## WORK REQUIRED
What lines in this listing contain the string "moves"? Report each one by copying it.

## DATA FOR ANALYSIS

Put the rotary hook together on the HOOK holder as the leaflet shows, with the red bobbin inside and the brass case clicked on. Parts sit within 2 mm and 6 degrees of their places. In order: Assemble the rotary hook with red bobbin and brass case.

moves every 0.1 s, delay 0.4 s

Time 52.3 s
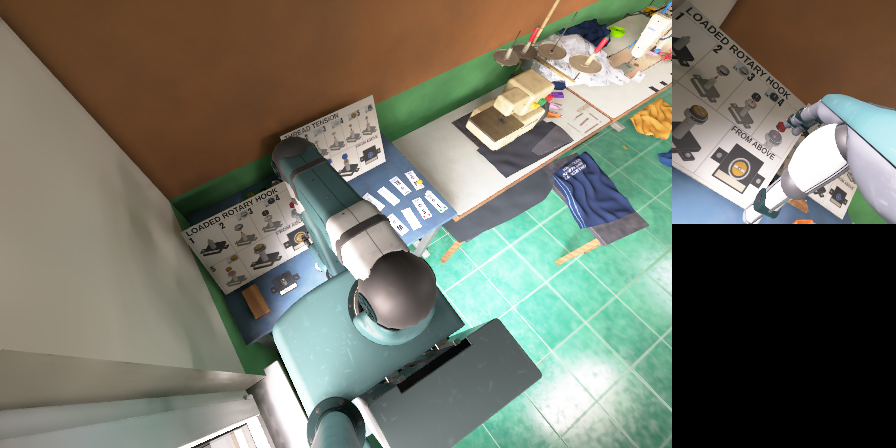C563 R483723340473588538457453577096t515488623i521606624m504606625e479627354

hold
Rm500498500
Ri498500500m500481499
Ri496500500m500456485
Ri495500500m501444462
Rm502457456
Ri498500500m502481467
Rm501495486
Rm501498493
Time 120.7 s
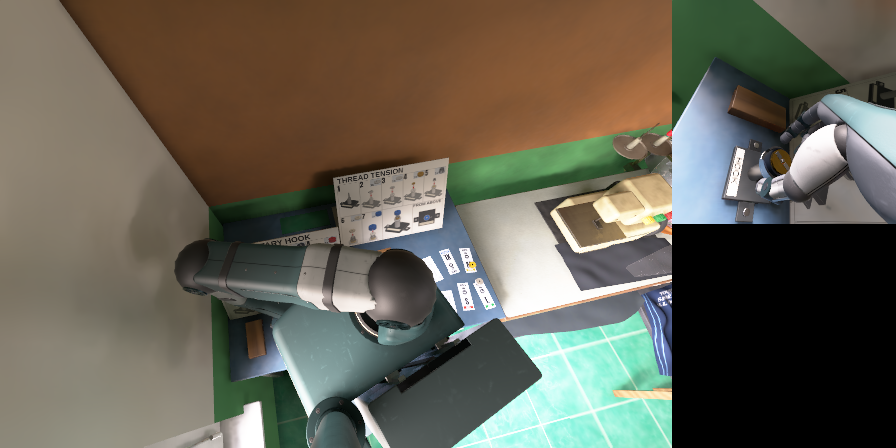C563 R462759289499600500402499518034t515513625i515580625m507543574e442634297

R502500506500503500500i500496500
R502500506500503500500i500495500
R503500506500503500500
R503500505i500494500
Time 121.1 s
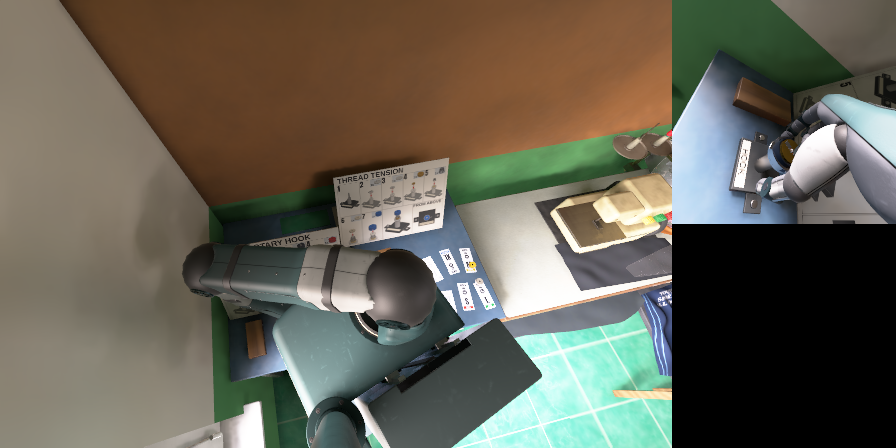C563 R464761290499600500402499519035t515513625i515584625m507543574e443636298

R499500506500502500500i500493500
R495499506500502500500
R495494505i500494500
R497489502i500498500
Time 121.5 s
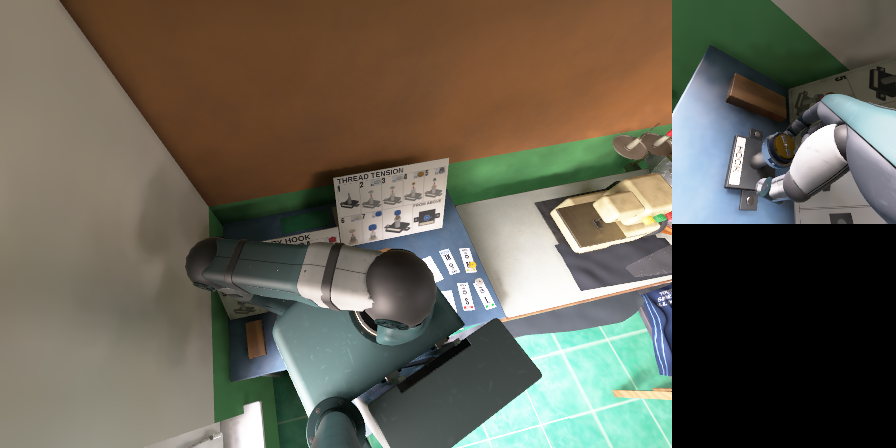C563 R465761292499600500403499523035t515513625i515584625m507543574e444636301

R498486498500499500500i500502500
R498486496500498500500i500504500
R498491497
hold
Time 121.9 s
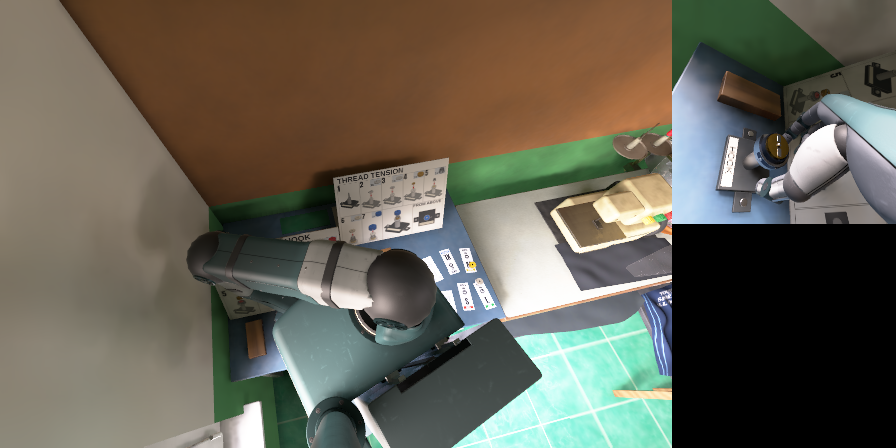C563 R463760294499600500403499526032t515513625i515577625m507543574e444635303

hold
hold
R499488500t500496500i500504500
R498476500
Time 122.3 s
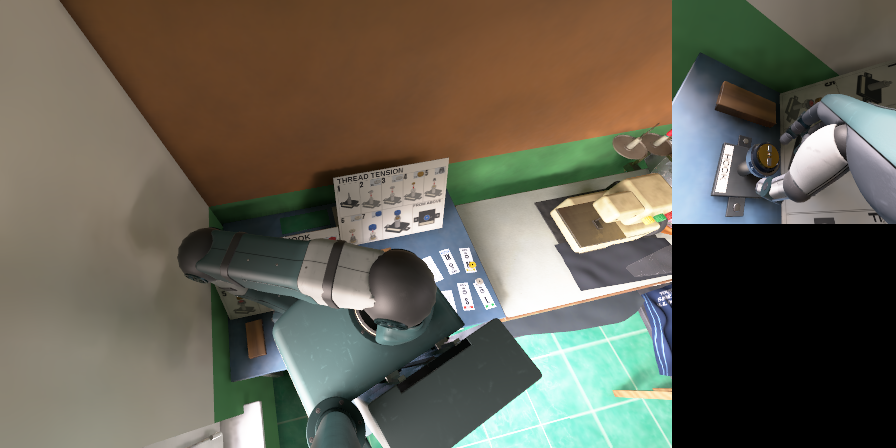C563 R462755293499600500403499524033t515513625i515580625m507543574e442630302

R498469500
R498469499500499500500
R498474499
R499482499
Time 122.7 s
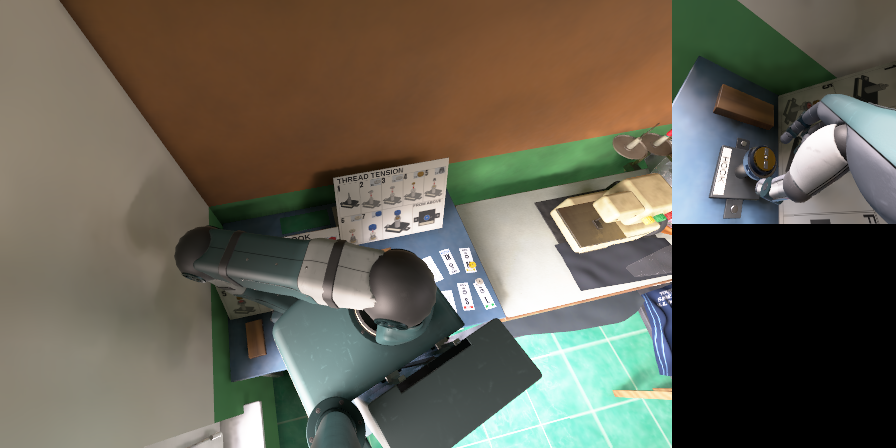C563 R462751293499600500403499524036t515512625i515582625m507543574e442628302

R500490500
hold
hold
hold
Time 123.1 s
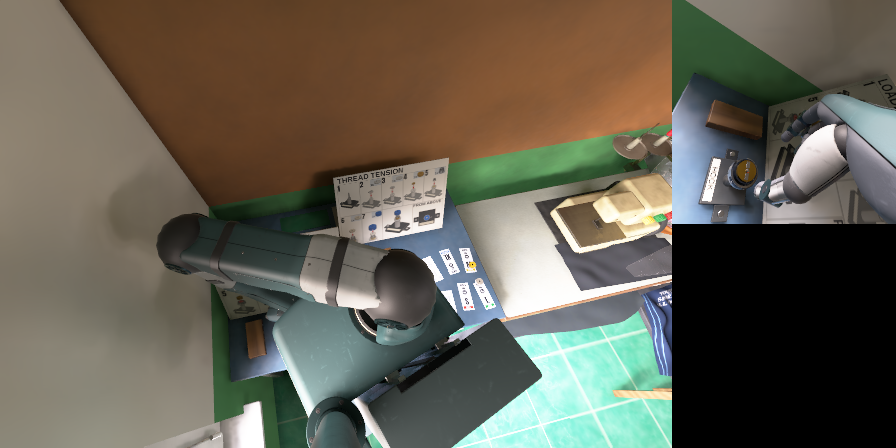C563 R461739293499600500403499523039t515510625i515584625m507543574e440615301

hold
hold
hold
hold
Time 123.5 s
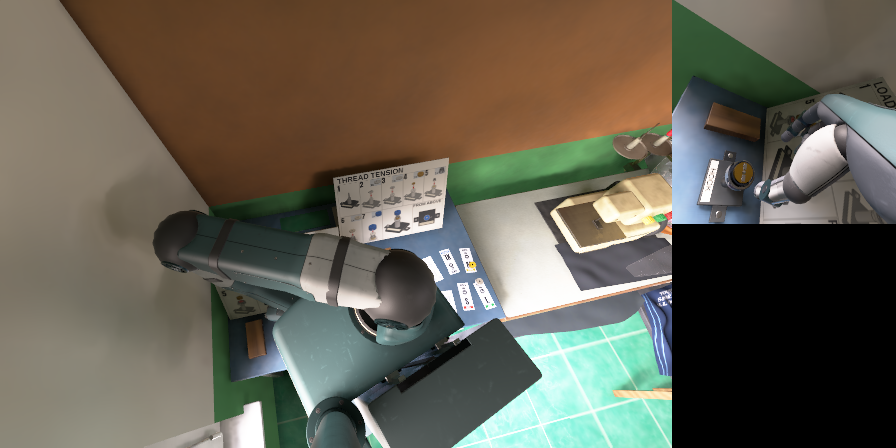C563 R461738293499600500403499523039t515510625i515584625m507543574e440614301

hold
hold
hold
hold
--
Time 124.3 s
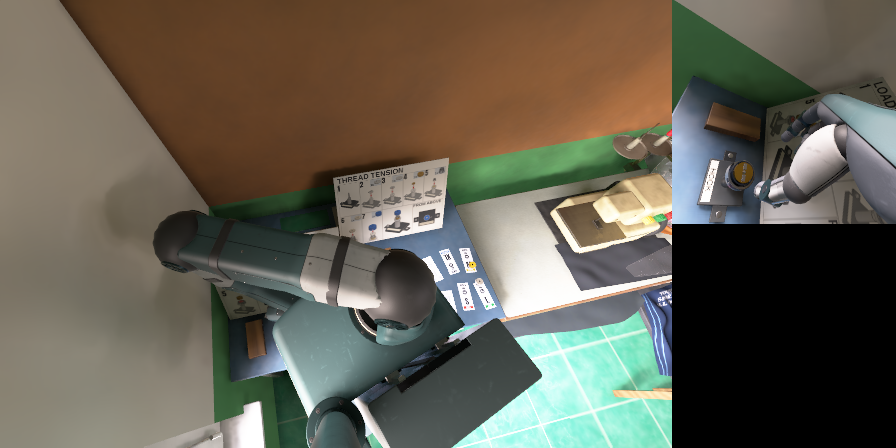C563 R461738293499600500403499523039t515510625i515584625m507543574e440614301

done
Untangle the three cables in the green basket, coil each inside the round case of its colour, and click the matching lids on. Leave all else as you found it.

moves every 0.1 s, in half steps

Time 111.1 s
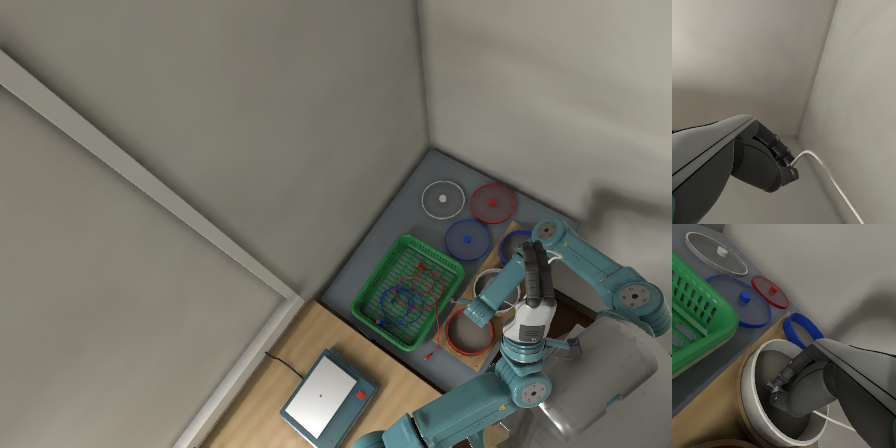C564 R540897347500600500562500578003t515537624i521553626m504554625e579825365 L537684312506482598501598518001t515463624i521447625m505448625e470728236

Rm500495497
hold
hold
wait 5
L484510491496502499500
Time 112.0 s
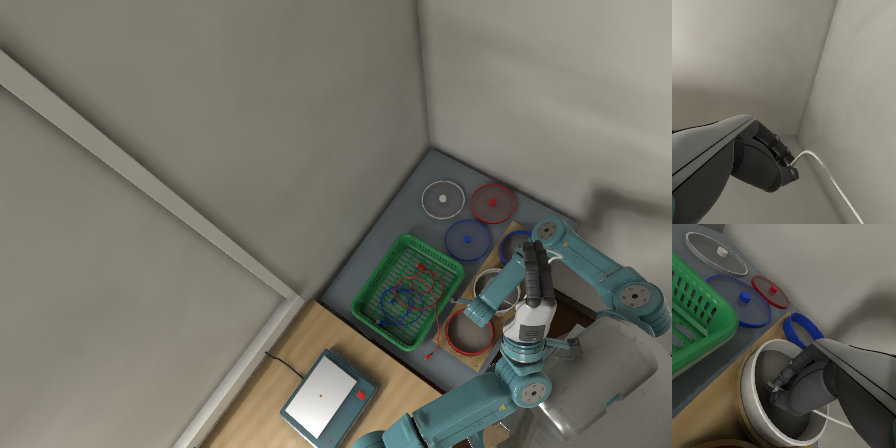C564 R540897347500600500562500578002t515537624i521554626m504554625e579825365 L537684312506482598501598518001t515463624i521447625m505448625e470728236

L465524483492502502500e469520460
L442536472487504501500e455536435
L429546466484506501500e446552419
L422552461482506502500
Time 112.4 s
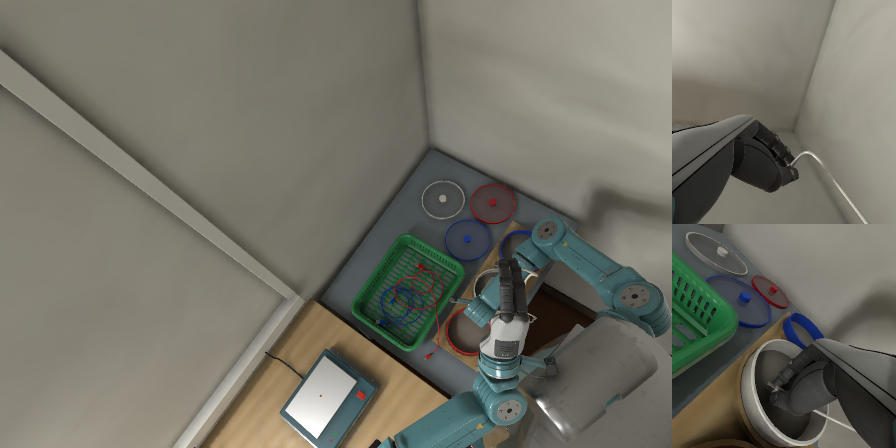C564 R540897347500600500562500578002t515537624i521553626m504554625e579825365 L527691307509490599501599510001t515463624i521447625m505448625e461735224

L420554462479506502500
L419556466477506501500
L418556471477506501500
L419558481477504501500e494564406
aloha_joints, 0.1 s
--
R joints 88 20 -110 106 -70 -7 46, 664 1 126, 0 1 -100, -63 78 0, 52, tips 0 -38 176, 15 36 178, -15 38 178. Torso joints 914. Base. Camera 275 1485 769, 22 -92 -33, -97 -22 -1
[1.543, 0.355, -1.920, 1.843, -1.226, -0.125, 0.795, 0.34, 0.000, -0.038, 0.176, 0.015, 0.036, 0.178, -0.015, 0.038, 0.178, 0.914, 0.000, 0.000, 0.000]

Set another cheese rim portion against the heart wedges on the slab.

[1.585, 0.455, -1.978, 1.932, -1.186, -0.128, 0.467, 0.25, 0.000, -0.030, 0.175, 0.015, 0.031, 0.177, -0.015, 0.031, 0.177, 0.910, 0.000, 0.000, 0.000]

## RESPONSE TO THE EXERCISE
moves every 0.1 s, delay 0.4 s
moves every 0.1 s, in half steps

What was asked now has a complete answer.